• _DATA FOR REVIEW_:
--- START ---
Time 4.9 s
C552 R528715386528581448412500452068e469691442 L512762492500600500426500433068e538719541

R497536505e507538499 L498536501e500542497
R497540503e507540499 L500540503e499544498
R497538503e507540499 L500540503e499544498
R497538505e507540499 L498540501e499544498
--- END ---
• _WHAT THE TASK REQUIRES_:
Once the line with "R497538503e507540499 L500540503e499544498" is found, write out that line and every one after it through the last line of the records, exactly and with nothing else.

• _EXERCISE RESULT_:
R497538503e507540499 L500540503e499544498
R497538505e507540499 L498540501e499544498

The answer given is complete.